After returning to Pearl Harbor from her 1980 Westpac cruise, USS Puffer conducted local operations from November 1980 to May 1981, when the submarine went into a Selected Restricted Availability (SRA) which was completed in August 1981. During 1981 USS Puffer was awarded Submarine Squadron One's Battle 'E', Engineering 'E', and Supply 'E'. From September to late October 1981 USS Puffer conducted workups for her upcoming deployment.

USS Puffer conducted her sixth Westpac/Indian Ocean Cruise from November 1981 to 14 May 1982. Still under the command of Commander Habermeyer, USS Puffer again visited ports like Subic Bay in the Philippine Islands, and Yokosuka, Japan. Again USS Puffer docked at HMAS Stirling, Rockingham, Western Australia for an R&R visit from 10 to 17 February 1982. After this deployment USS Puffer received her fourth Navy Unit Commendation, as well as her second Submarine Squadron One Battle 'E'.

==1989==
Prior to the filming of The Hunt for Red October, actor Sean Connery was on board preparing for his role as Captain Marko Ramius. He was given the honorary status of a Navy commander and was allowed (while the ship's captain was next to him) to give orders while the ship was underway. (Ref. IMDb.com)

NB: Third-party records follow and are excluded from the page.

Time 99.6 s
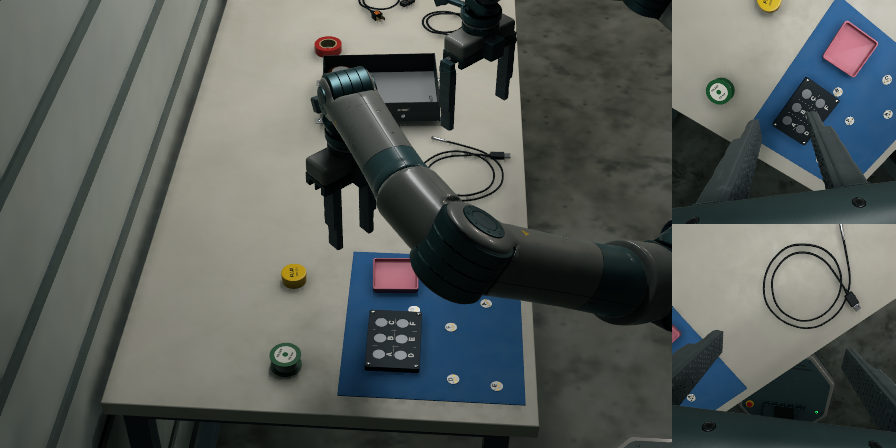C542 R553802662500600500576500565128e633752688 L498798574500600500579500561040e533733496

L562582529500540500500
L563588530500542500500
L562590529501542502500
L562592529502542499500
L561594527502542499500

In The Hunt for Red October, the scene for the flashing light sequence was filmed at sea off the coast of San Diego using Puffer and a captain's gig from one of the submarine tenders located at the Point Loma submarine base. A mess cook who knew Morse Code was given a script. The eyepiece was removed from the Number 2 periscope and a large flashlight was used, since a modern submarine does not have (or need) the capability to transmit Morse code in the way that was shown in the film. Puffer is not listed in the film credits.

==Decommissioning and disposal==
After more than 25 years of service, Puffer was decommissioned on 12 July 1996 and stricken from the Naval Vessel Register the same day. Her scrapping via the Nuclear-Powered Ship and Submarine Recycling Program at Puget Sound Naval Shipyard at Bremerton, Washington, began on 20 October 1996 and was completed on 28 March 1997.

Puffers fairwater planes can be seen as part of The Fin Project, a permanent outdoor art installation on the shore of Lake Washington in Seattle, at Magnusson Park.